При исследовании фрагмента сосуда человека (a. mammaria) видно, что стенка интактного сосуды (фиг.3) состоит из соединительно-тканного каркаса и клеточных элементов, формирующих три основных слоя: эндотелий, медию и адвентицию. После обработки фрагмента сосуда (фиг.4) ни в эндотелиальном слое, ни в меди и адвентиции нет клеточных элементов, а соединительнотканный каркас (4) имеет вид «сеточки». При этом толщина сосудистой стенки относительно равномерная. Отмечается набухание единичных соединительно-тканных волокон меди (5).
Эффективность предлагаемого способа проверена на 40 лабораторных животных и 20 интраоперационных биоптатах сосудов человека. Использование предлагаемого способа, при работе с фрагментом сосуда крысы и человека, позволяет получить соединительнотканные каркасы сосудов, свободные от клеток с неповрежденной структурой коллагеновых и эластических волокон.
ЛИТЕРАТУРА.
1. Roy S., Silacci P., Stergiopulos N. Biomechanical proprieties of decellularized porcine common carotid arteries // Am. J. Physiol. Heart Circ. Physiol. 2005. Vol.289. P.1567-1576.

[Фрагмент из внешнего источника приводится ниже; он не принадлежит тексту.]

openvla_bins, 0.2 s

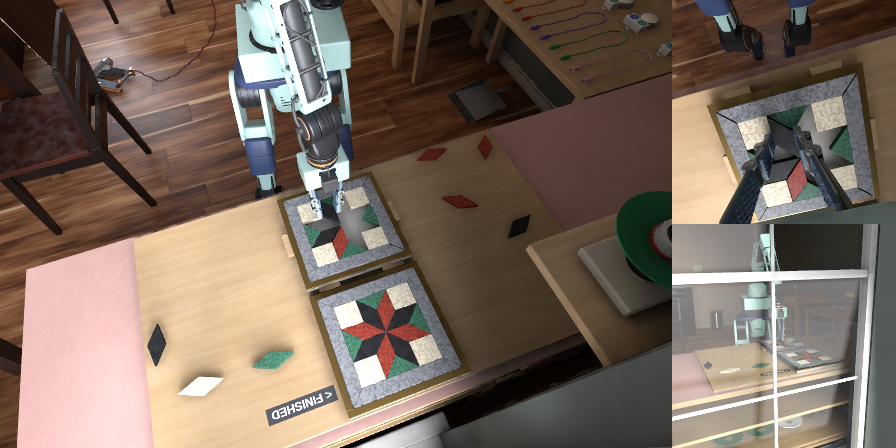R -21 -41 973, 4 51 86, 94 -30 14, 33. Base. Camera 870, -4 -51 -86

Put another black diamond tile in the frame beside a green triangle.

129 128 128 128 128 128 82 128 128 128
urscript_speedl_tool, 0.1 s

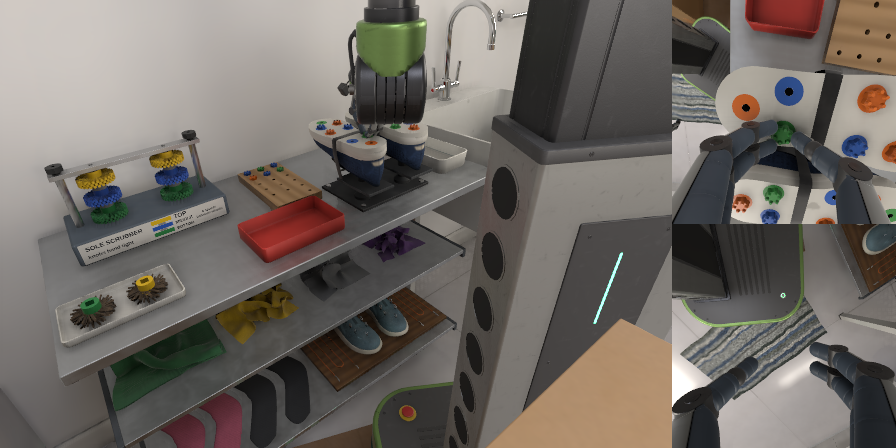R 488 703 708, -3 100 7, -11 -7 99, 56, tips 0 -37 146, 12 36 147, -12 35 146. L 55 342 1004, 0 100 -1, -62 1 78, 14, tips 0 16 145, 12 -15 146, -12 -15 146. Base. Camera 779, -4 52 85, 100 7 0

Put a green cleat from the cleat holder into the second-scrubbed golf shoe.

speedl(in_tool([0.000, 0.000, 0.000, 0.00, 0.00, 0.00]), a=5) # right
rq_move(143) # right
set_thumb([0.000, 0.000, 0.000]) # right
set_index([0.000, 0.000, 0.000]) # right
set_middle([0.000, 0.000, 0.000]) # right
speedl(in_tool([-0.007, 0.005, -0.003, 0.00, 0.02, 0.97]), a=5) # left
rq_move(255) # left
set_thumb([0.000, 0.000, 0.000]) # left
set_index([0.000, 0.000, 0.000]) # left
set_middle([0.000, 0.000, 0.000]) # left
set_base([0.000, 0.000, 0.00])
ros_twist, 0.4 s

Способ получения соединительно-тканного каркаса магистрального сосуда млекопитающих животных и человека, заключающийся в том, что используют 1%-ный водный раствор SDS и 1%-ный водный раствор Triton X100, отличающийся тем, что фрагмент сосуда закрепляют на канюле, отмывают от крови дистиллированной водой, а затем последовательно перфузируют 1%-ными водными растворами SDS и Triton X100 при температуре 26°С и скорости перфузии 20 мл/мин, при этом продолжительность перфузии каждым из растворов составляет по 60 мин, затем фрагмент сосуда последовательно по 10 мин перфузируют дистиллированной водой и физиологическим раствором при температуре 26°С и скорости перфузии 20 мл/мин.